Name: Lindsay Ma
Major(s) and minor(s): Biophysics
Favorite class you took at Michigan: EEB 472: This was a class that pushed my writing, reading, and presenting skills. Sure, the content of the course was not medicine or human health, but this was the class that taught me skills I think will make me a more flexible and adaptable doctor one day. For the first time, I learned how to properly do a literature review solo. I also proved to myself that I could immerse myself in papers from a field I was unfamiliar with and still pick it apart enough to present the paper to the class in a meaningful way. In medicine, I anticipate running into literature I am unfamiliar with, from fields that I may have little experience in, but this class gave me the tools for how to approach these unfamiliar topics and deeply interact with their content.
When/How did you study for the MCAT: Took TPR course, studied June through August
When did you take the MCAT: August of the summer before senior year (2019)

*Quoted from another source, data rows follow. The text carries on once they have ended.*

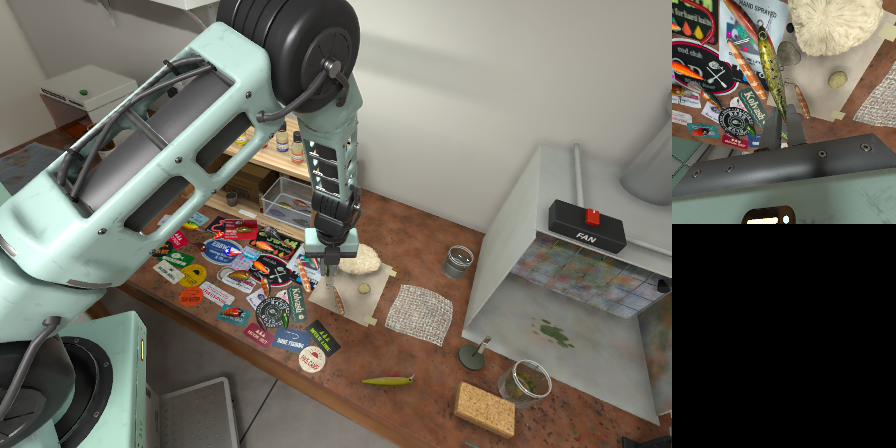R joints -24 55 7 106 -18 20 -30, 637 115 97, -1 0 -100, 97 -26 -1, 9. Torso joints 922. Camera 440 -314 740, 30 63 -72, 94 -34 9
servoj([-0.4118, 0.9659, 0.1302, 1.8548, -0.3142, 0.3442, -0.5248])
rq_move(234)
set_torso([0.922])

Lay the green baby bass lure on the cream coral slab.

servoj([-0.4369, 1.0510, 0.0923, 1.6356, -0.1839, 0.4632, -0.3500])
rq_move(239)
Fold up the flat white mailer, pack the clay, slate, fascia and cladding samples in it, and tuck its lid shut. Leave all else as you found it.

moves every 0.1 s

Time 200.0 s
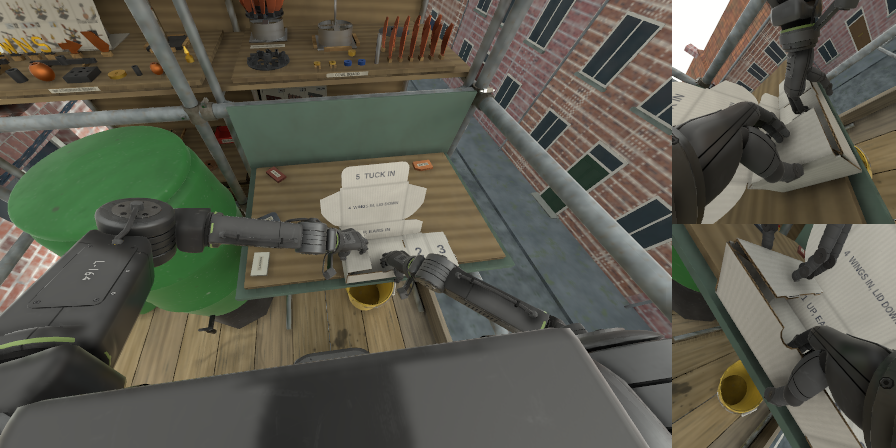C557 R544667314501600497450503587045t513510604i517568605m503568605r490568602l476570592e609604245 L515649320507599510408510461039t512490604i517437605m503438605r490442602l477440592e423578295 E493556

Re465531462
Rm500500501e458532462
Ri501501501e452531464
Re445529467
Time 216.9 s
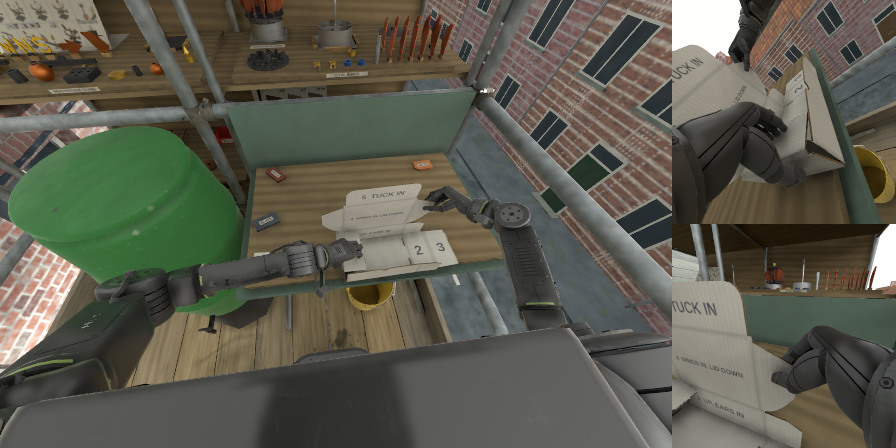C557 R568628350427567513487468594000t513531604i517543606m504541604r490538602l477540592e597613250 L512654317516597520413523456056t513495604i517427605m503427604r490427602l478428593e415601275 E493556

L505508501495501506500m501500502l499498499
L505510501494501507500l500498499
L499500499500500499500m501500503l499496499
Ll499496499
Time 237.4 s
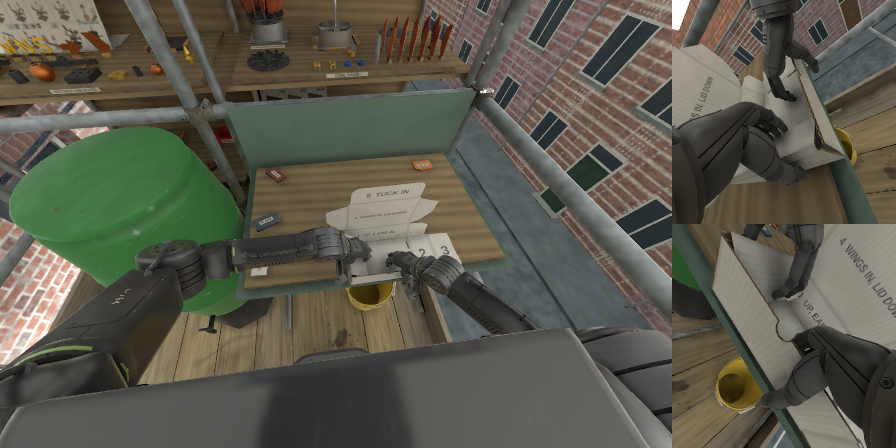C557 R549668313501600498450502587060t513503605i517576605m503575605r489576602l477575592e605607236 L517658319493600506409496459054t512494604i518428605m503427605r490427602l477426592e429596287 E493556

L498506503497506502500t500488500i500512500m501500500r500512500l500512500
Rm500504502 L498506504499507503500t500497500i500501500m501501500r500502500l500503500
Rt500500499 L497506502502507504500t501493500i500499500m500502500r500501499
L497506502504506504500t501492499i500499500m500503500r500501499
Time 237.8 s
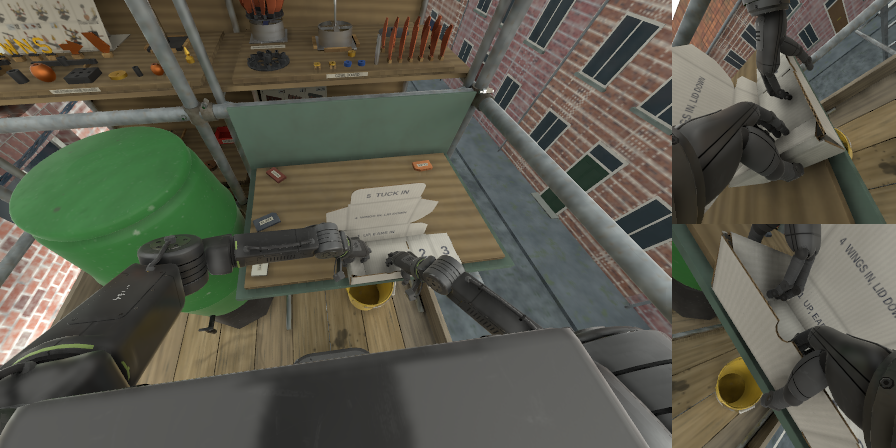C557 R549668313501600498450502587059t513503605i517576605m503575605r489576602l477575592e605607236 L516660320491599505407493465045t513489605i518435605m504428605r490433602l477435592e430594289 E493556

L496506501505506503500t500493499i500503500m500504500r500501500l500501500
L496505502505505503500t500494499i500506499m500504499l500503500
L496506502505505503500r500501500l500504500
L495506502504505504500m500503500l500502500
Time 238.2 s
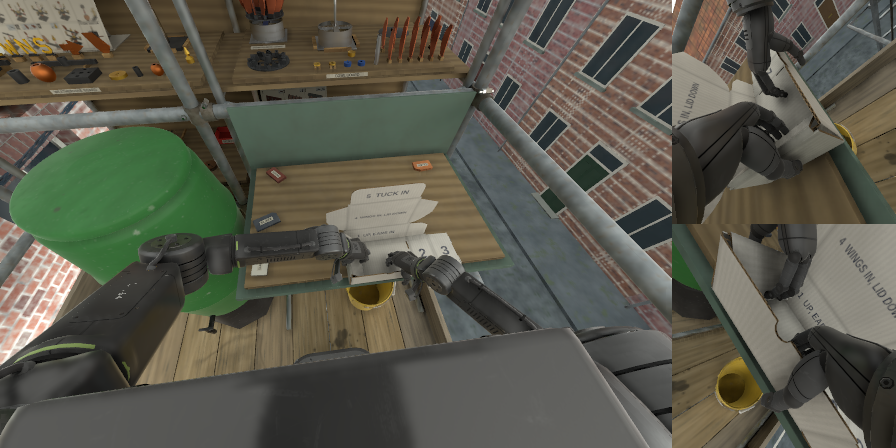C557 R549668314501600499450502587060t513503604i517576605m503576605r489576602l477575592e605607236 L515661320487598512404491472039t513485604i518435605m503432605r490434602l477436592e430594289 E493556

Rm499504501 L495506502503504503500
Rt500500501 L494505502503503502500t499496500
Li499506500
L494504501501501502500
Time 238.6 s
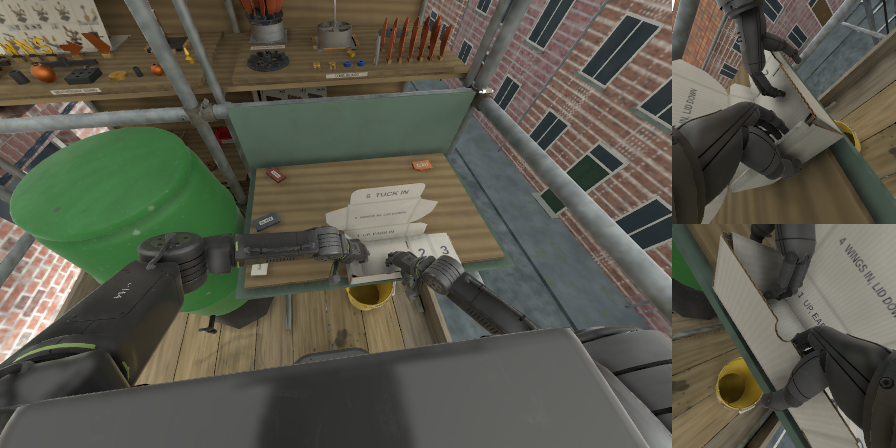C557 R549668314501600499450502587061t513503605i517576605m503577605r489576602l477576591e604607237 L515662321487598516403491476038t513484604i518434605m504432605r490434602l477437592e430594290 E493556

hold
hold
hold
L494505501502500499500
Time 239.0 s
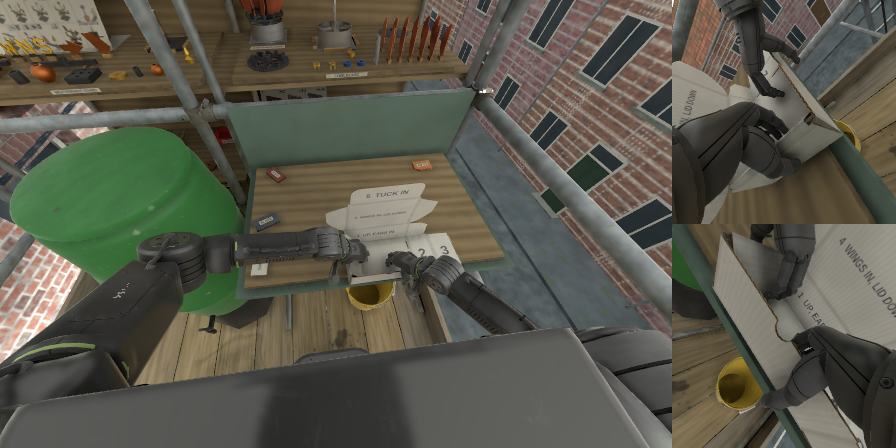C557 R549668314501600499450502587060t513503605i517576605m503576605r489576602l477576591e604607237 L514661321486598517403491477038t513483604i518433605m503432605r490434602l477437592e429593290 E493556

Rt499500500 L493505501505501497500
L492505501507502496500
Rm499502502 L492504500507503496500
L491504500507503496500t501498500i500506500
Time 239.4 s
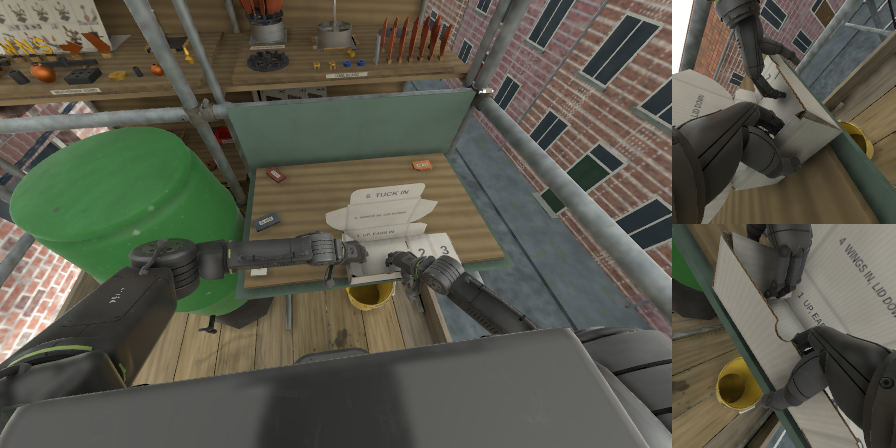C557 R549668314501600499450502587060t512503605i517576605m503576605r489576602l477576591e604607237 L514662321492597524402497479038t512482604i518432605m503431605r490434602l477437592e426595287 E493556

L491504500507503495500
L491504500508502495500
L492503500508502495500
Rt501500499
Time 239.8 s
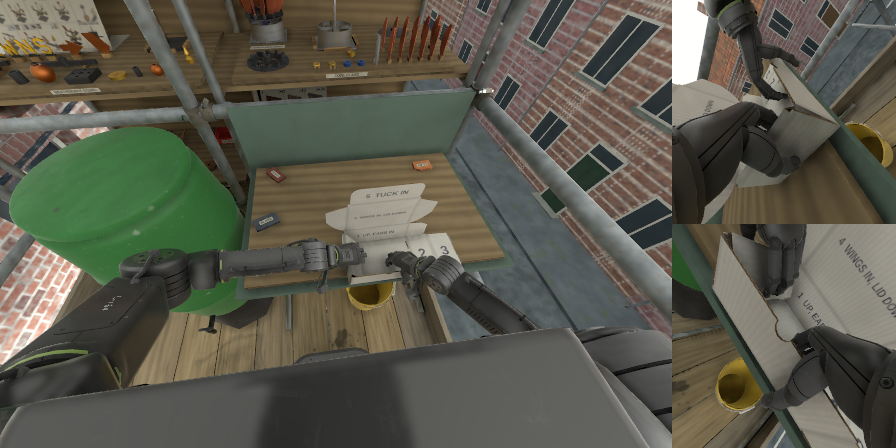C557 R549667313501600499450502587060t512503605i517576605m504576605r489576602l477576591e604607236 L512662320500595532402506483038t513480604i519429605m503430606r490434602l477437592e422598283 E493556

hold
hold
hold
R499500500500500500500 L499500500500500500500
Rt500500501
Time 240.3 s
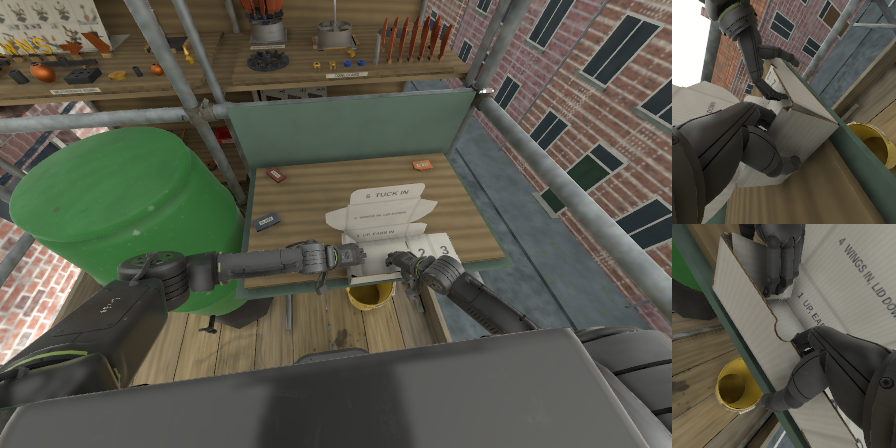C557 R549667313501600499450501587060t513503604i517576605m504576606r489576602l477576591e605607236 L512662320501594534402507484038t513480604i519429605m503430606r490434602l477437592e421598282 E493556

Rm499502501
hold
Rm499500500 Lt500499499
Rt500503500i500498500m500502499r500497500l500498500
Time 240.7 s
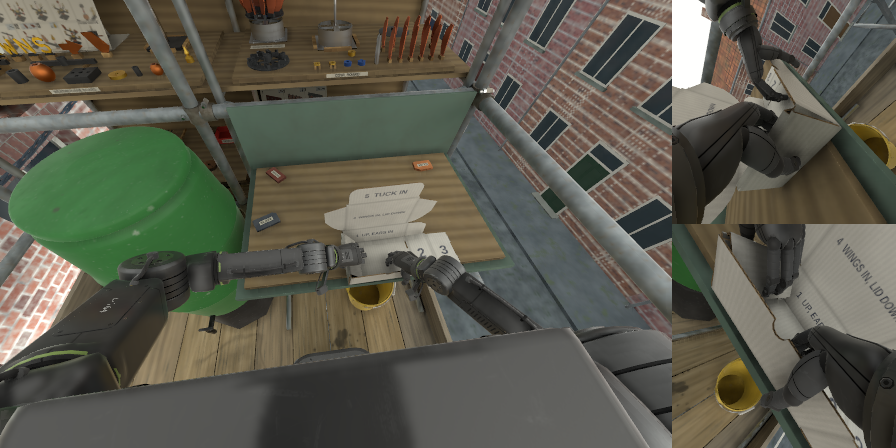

What was your pre-med experience: I had a good experience at Michigan. The beginning was rough for me, as I did not have a sense of purpose for why I was pursuing medicine in my first two years at college. However, trying out research and volunteering and by meeting other pre-med students, I began to develop a sense of why I was subjecting myself to hard classes and a rigorous schedule outside of school. Also, I think I felt very competitive and experienced a fair amount of imposter syndrome as a lower classman. Luckily, this sense of inferiority dissipated when I began spending more time with non-premeds. Because my roommates were all diverse in their endeavors, architecture and engineering majors, I think we were uniquely suited to support each other 100%, and I did not need to worry about feeling competitive around them. Basically, I had a safe space at home where I could pursue what *I* wanted as a pre-med, and began comparing myself less to other pre-meds.
Recommendations/advice for current students: The four years go by quickly, so try out a variety of things early on to see what works for you. I am a strong believer in sticking with something once you’ve started for sake of building relationships, autonomy, and a steady foundation. Of course, if you absolutely hate something you started, politely leave; however, I think small hiccups are otherwise important to work through and can make you a more resilient person down the line.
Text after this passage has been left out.